As Deborah James, Director of International Programs of the Center for Economy and Policy Research (CEPR) in Washington, DC, offered in her analysis of the leaks:
The leaked EU “requests” include asks that Costa Rica and Peru subject services offered at the subnational (local) level to the TISA liberalization rules. Unless the EU can demonstrate that all services offered in every municipality in these countries are already open to foreign suppliers, these are demands that would lock in any privatization of public services at the local level and open those services to competition from foreign services providers ― which the EU has constantly claimed it is not asking for.
The EU’s demands also include access to postal services in Chile, Costa Rica, Mexico, Pakistan, Panama, Peru, and Turkey, and in several developed countries participating in the talks. Many countries maintain cross-subsidization programs that are an important part of enabling national communication from rural areas. If countries make commitments in this sector, then they would have to provide the same subsidies to foreign corporations as their own domestic firms, and would not be able to renationalize the sector if privatization was found to have adverse impacts.
The EU’s demands also include access to sanitation, sewage, and other environmental services, which are often administered on a local level; telecommunications (including broadcasting); retail and distribution services; shipping; air and maritime transport; energy and mining services (which are extremely sensitive particularly in Latin America); and others.
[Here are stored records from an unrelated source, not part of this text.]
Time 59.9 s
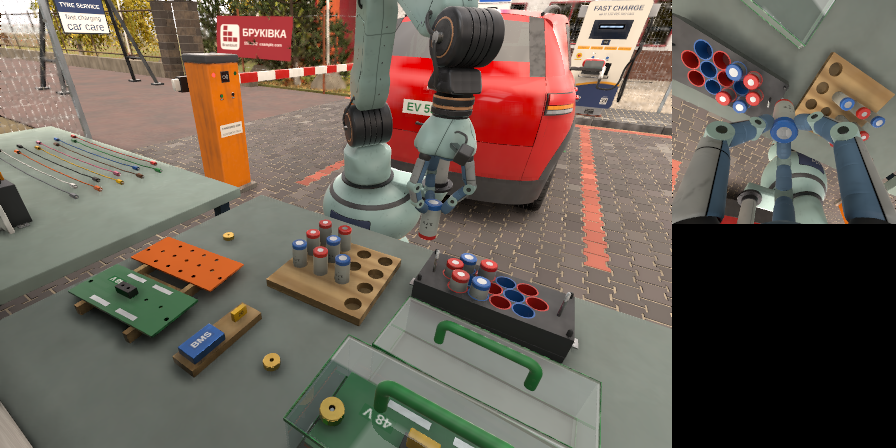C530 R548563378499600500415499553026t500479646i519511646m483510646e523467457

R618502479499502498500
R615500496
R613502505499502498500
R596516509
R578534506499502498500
In addition, the EU is requesting more commitments on financial services in nearly every country.
Fred van Leeuwen, General Secretary of Education International (EI), said that in addition to TISA’s concerning contents, the secrecy surrounding how the deal is being negotiated remains troubling.
“These leaks give a clear indication of the dangerous direction of the TiSA negotiations,” The fact that citizens and civil society are still obliged to rely on leaks for getting a sense of the direction of the negotiations is deeply unsatisfactory.”
And Ron Oswald, General Secretary of the International Union of Food Workers (UIF), indicated that organized labor should really only have one set of demands at this point.
“It’s time to halt the negotiations, publish the secret texts and ensure the widest possible public debate to expose the full extent of the threat these treaties pose to democracy and the labour movement,” Oswald said.
And as CEPR’s James declared, “Globalization’s cheerleaders are all handwringing about the widespread opposition to trade pacts. But what they don’t acknowledge is that people around the world are not rejecting ‘trade,’ they are rejecting corporate control over our lives. People want to live in a democracy; they want quality, accessible public services; a well-regulated financial sector; and decent jobs for all ― the opposite agenda of the deregulation, locked-in privatization, and antidevelopment fundamentals of the secret proposed TISA, according to today’s explosive leak.”